In Bolivia, leaked audio of these three men assuring right-wing authoritarian groups of their support should they want to overthrow the Bolivian president Morales, was published by Bolivian radio at the time. In Venezuela, the makeshift cabinet of the U.S.-installed “interim president” Juan Guaido, was paraded around by these three senators as well. Menendez introduced the “Truth Act”: a framework for other countries to easily sanction Venezuela, while Rubio claimed the ear of the executive to ensure its passage.
Now in Nicaragua, like so many of these episodes, their roles are the same. Rubio and Menendez are spearheading the “RENACER” or “Rebirth” Act, which aims to focus the OAS, EU, UK, US, and others to flatten the Ortega regime through diplomatic coercion and sanctions.
The Committee’s October 17th meeting, entitled “An International Response to Daniel Ortega’s Destruction of Democracy,” was hosted by Florida Congressman Albio Sires (D – NJ), a Cuban-American who helped write the NICA Act in 2018, which authorized the first round of crushing sanctions.
Sires is co-author of the RENACER Act, Ben Norton at The Grayzone suspects will be “rammed through Congress with little opposition,” noting the brazenness of some of the statements made. Juan Vargas, a Democrat from Virginia, lamented the U.S. can’t seem to remove the leaders of Cuba, Venezuela, and Nicaragua.
“We do a whole lot of things to try to get rid of them, and we’re not very successful… We did a whole lot of damn things against all these guys, and they still seem to survive.”
“In a comment that showed how little he actually knows about Latin America, Vargas then suggested that Fidel Castro, who died five years ago, is still alive and has ‘been there a long time. I mean we wanted to get rid of him for a long time. We’ve done lots of things to try to get rid of him, but we can’t get rid of him,’” Norton writes.
Sandinista!
One could make a case that no country in Latin America has suffered more from, or at least not suffered as many individual occasions, of aggressive hybrid warfare and colonialism by the U.S. than Nicaragua.

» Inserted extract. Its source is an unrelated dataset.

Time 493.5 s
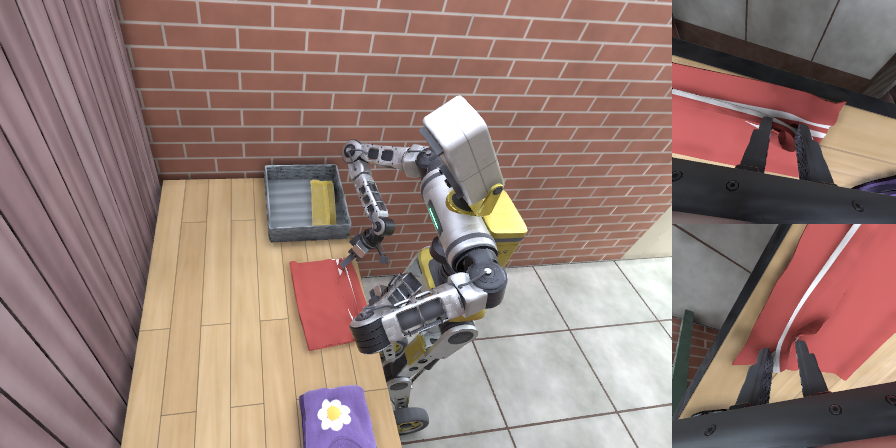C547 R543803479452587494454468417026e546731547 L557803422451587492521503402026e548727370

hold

In 1909, a nationalist leader was confronted by U.S.-supported conservative rebels, mainly because the U.S. wanted access to the Nicaragua Canal. Former U.S. military members held strongman positions there for twenty years until the 1930s when the guerilla leader Augusto Sandino fought a five year war which led the Marine Corps to finally depart the country. Shortly after Sandino was assassinated, and the U.S. engineered the installation of the Somoza hereditary military dictatorship which ruled for 43 years.
The famous Sandinista rebels, which took their name from Sandino who first pushed the Americans out, ousted the dictatorship of Somoza in 1979. in 1980, seeing the rise of the “contra” terror groups seeking to revolt against the Sandinista government, Reagan authorized the CIA to send money and weapons to the rebels, even as it became clear they were waging a campaign of terror and national intimidation in the countryside, which killed tens of thousands of people.
After Congress got wind of the gun-running operation by Reagan, they forbade any money being used for the arming of the Contras, which then triggered the infamous “Iran-Contra Affair” in which Reagan began covertly selling arms to Iran, which was under embargo at Reagan’s insistence, and using the proceeds to fund the Contras instead of taxpayer dollars.
It was one year after that presidential elections saw Daniel Ortega take power in Managua, where he still resides today, after losing it for about 15 years during the 90s and early 2000s.